The current reimbursement for what the Homeless Services Authority calls crisis housing is $40 per night — about $14,600 per year for each bed. By comparison, rental subsidies provided by the Los Angeles Department of Health Services, coupled with support services, cost about $1,450 per month, or $17,400 per year.
Shelters cost so much because they are required to do far more than provide overnight refuge. Their role has been redefined to make them responsible for the success of their clients in getting into permanent housing — at a cost.
The $40 reimbursement rate — to be raised to $50 this year for some shelters — has doubled in recent years as the homeless agency pushed shelters to do more.
A Times analysis of 35 shelter budgets obtained from the Homeless Services Authority through a public records request found that the actual cost of running shelters averages about $62 per bed per day.

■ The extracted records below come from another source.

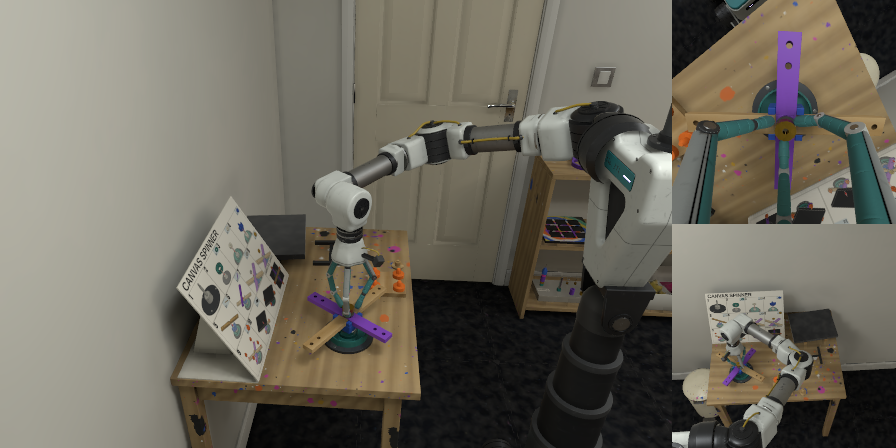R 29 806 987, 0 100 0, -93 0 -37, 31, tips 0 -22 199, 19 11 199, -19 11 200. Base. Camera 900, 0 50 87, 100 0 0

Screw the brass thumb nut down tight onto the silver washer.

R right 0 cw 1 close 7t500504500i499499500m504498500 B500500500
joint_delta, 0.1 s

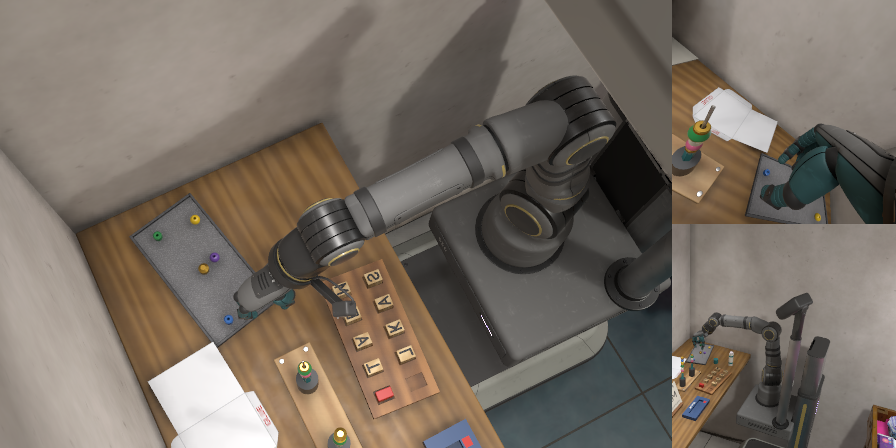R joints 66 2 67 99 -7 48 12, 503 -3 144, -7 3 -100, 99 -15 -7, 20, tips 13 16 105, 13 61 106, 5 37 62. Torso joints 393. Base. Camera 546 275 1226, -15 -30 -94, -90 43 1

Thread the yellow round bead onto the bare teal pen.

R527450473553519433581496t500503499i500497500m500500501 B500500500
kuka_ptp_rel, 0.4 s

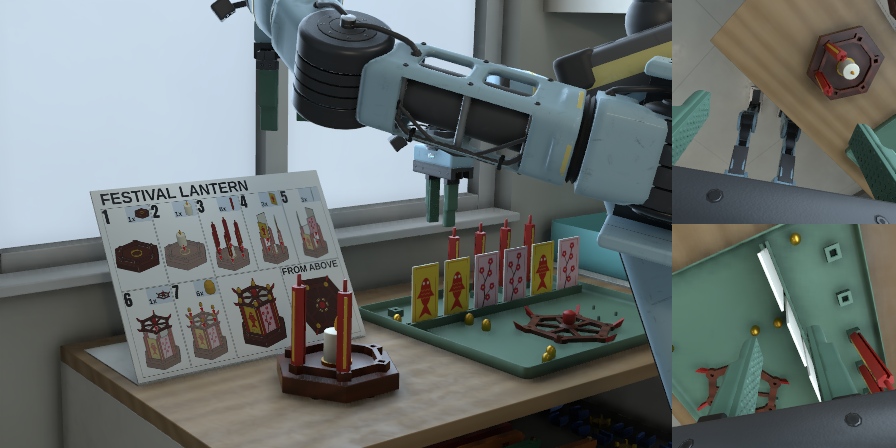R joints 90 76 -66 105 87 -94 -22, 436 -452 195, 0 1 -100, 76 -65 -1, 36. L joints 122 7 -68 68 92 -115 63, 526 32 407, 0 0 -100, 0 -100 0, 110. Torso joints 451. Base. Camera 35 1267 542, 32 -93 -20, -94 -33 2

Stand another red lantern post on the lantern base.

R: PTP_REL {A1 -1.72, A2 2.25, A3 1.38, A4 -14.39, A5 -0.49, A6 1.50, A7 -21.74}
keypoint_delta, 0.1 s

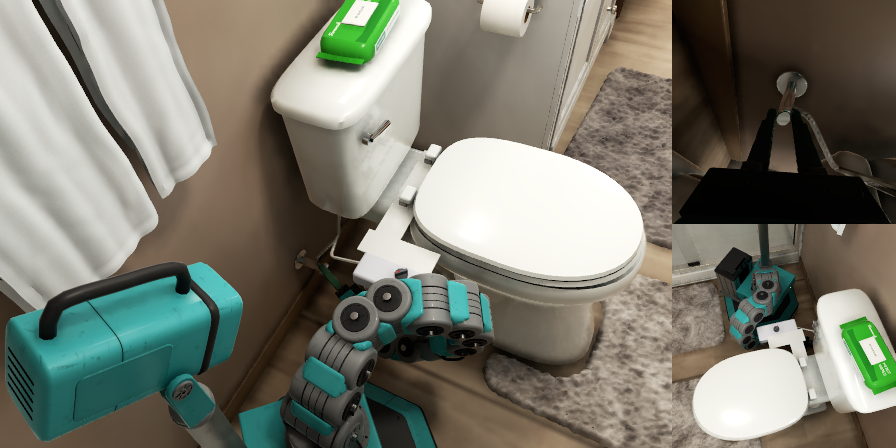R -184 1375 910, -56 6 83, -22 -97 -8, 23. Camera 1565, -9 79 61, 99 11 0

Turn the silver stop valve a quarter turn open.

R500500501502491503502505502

Less than half of that is for keeping the shelter open — primarily operations, food, utilities and space. More than half went to supportive services, including case management, housing navigation and life skills training.
Breakdown of shelter supportive services
Most shelter operators piece together money from multiple sources and supplement it with private fundraising.
The San Fernando Valley agency operates a 245-bed shelter in North Hollywood. But the beds are contracted to nine different programs with differing performance goals and daily reimbursement rates ranging from $22 per bed to $41.90.
Shelter programs for single adults operated by LA Family Housing
What do all those names for shelters mean?
There are several kinds of shelter programs for homeless people. Their names are often used interchangeably, but there are differences. Some are reported to the U.S. Department of Housing and Urban Development as shelters, others are not.
Here is a glossary:
Transitional: A shelter program lasting up to two years and often in a homelike setting with services to develop skills for independent living. A decade ago, two of every three shelter beds were transitional. Since then, the transitional model has fallen out of favor as policymakers have shifted their priority to “housing first.” With dwindling funding, the number of transitional programs has been halved, and they are now considered most appropriate for victims of domestic abuse and youths, especially those leaving the foster care system. Transitional contracts require 65% of clients to obtain permanent housing.
Crisis: Generally the most basic setting, in which a person or family seeks refuge from the street for an indeterminate period with some degree of services to help them get re-established. For many the next step will be a longer-term program. Crisis contracts require 30% of clients to obtain permanent housing.
Interim: Temporary housing for those who have been accepted into a program that will provide subsidized permanent housing with services, allowing them to stay off the streets while securing a lease.
Bridge: Crisis housing backed up by intensive housing services and intended for those who have a good prospect of obtaining and keeping permanent housing. A bridge placement often follows a crisis housing episode. Bridge contracts require 80% of clients to obtain permanent housing.
DPSS: The Los Angeles Department of Public Social Services funds two hybrid shelter programs. One provides welfare recipients who become homeless vouchers for 16-day stays in motels. The other provides applicants for general relief with beds for up to 28 days or until their applications are approved. Then they can move into a regular shelter program from which they seek housing.
Recuperative: A special kind of shelter with medical support for those leaving hospitals.
But for the 35 agencies whose budgets were available, the authority’s reimbursement paid for more than half the operations, but only a quarter of the supportive services required by its contracts. The terms of the contracts require the agencies to “leverage” their grant with other services.